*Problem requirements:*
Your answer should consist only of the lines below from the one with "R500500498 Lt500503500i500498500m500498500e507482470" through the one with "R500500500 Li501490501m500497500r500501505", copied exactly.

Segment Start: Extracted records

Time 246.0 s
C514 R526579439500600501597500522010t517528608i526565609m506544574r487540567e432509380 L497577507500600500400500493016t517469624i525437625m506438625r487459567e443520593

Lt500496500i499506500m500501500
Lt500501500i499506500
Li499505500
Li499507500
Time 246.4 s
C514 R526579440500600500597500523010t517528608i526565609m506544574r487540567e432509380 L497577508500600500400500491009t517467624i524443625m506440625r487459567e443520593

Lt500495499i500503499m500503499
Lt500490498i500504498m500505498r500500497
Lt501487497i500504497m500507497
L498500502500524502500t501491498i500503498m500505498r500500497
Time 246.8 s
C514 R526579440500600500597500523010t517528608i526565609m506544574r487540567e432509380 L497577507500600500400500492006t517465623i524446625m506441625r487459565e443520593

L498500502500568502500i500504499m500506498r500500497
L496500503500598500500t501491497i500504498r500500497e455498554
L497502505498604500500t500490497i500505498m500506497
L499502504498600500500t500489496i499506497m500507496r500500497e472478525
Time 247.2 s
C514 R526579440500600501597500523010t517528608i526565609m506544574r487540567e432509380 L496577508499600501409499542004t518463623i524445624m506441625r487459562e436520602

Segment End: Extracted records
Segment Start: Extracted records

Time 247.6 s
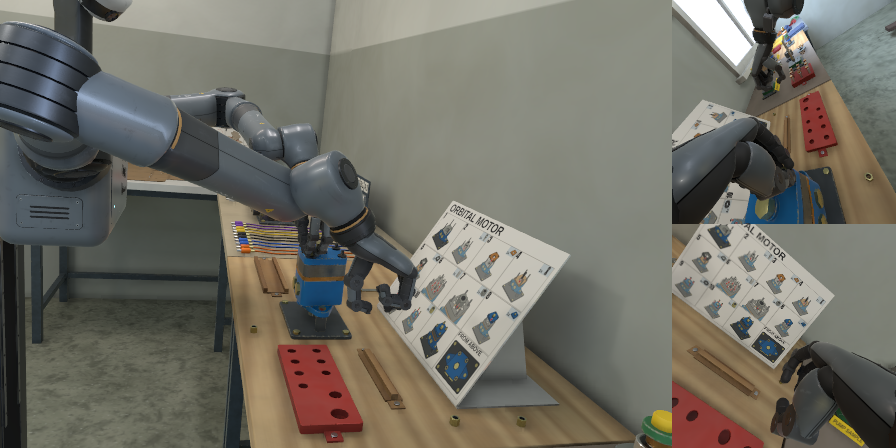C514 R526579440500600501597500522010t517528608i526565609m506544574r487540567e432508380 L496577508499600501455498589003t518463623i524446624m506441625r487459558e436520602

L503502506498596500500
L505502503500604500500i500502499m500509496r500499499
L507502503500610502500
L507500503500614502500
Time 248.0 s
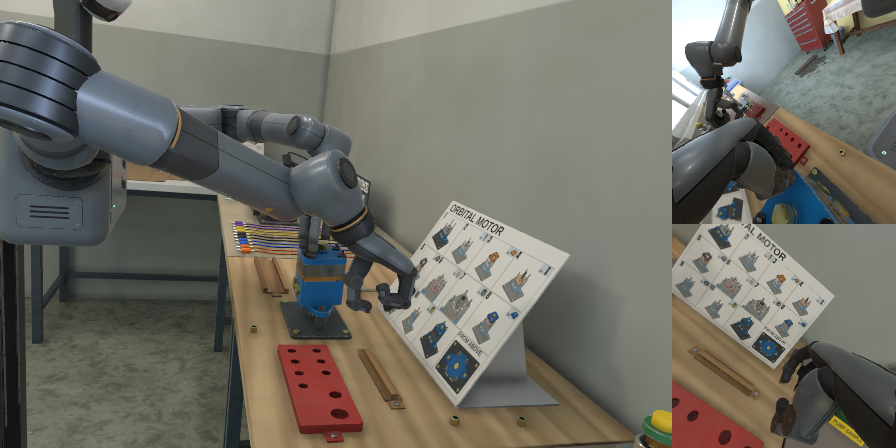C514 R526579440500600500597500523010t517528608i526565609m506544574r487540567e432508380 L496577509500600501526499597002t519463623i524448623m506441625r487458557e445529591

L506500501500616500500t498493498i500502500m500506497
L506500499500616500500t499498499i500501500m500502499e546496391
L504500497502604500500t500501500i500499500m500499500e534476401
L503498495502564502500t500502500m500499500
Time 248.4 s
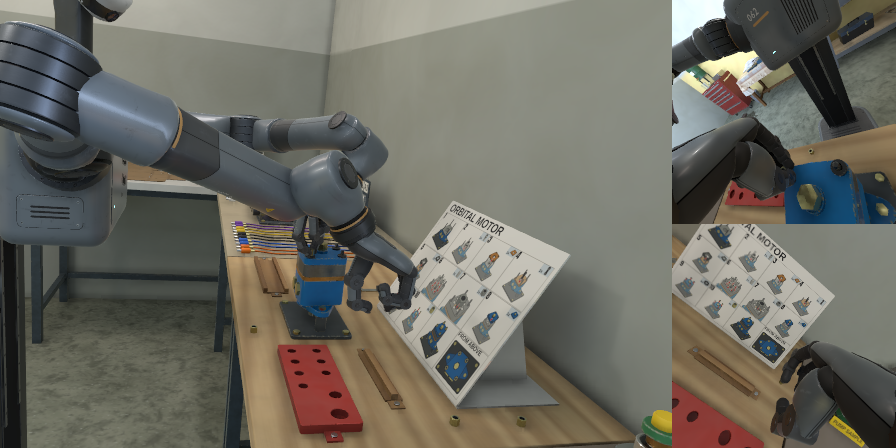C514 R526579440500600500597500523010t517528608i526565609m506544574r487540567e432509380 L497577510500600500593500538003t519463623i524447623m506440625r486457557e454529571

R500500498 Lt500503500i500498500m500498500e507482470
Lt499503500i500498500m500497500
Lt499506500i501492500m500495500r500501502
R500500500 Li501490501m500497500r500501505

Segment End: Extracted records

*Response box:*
R500500498 Lt500503500i500498500m500498500e507482470
Lt499503500i500498500m500497500
Lt499506500i501492500m500495500r500501502
R500500500 Li501490501m500497500r500501505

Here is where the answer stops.